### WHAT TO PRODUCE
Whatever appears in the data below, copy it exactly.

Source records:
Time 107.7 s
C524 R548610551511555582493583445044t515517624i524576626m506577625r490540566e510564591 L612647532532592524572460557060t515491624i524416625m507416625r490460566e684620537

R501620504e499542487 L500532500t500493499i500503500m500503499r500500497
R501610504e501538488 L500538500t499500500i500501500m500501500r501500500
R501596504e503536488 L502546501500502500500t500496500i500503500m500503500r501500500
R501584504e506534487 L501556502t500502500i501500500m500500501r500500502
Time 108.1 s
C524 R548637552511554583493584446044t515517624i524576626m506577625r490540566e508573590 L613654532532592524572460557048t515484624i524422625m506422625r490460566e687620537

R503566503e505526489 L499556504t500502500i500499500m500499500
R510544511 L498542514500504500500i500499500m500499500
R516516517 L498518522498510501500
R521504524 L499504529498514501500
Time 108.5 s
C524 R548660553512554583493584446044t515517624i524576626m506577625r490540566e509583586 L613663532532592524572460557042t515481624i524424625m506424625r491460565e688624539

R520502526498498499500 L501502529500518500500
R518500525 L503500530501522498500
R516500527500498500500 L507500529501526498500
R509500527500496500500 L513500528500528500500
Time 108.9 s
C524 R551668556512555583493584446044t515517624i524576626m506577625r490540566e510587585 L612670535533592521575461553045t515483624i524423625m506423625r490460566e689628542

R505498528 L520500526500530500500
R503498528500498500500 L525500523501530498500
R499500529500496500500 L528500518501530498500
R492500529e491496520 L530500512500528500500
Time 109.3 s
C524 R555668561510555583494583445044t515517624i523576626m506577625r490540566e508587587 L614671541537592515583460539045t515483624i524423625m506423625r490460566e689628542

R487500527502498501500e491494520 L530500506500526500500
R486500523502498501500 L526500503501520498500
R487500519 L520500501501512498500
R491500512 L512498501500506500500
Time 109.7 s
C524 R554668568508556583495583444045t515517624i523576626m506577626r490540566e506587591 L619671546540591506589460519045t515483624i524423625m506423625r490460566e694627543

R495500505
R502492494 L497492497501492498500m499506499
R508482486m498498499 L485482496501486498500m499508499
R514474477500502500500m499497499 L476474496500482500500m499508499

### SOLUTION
Time 107.7 s
C524 R548610551511555582493583445044t515517624i524576626m506577625r490540566e510564591 L612647532532592524572460557060t515491624i524416625m507416625r490460566e684620537

R501620504e499542487 L500532500t500493499i500503500m500503499r500500497
R501610504e501538488 L500538500t499500500i500501500m500501500r501500500
R501596504e503536488 L502546501500502500500t500496500i500503500m500503500r501500500
R501584504e506534487 L501556502t500502500i501500500m500500501r500500502
Time 108.1 s
C524 R548637552511554583493584446044t515517624i524576626m506577625r490540566e508573590 L613654532532592524572460557048t515484624i524422625m506422625r490460566e687620537

R503566503e505526489 L499556504t500502500i500499500m500499500
R510544511 L498542514500504500500i500499500m500499500
R516516517 L498518522498510501500
R521504524 L499504529498514501500
Time 108.5 s
C524 R548660553512554583493584446044t515517624i524576626m506577625r490540566e509583586 L613663532532592524572460557042t515481624i524424625m506424625r491460565e688624539

R520502526498498499500 L501502529500518500500
R518500525 L503500530501522498500
R516500527500498500500 L507500529501526498500
R509500527500496500500 L513500528500528500500
Time 108.9 s
C524 R551668556512555583493584446044t515517624i524576626m506577625r490540566e510587585 L612670535533592521575461553045t515483624i524423625m506423625r490460566e689628542

R505498528 L520500526500530500500
R503498528500498500500 L525500523501530498500
R499500529500496500500 L528500518501530498500
R492500529e491496520 L530500512500528500500
Time 109.3 s
C524 R555668561510555583494583445044t515517624i523576626m506577625r490540566e508587587 L614671541537592515583460539045t515483624i524423625m506423625r490460566e689628542

R487500527502498501500e491494520 L530500506500526500500
R486500523502498501500 L526500503501520498500
R487500519 L520500501501512498500
R491500512 L512498501500506500500
Time 109.7 s
C524 R554668568508556583495583444045t515517624i523576626m506577626r490540566e506587591 L619671546540591506589460519045t515483624i524423625m506423625r490460566e694627543

R495500505
R502492494 L497492497501492498500m499506499
R508482486m498498499 L485482496501486498500m499508499
R514474477500502500500m499497499 L476474496500482500500m499508499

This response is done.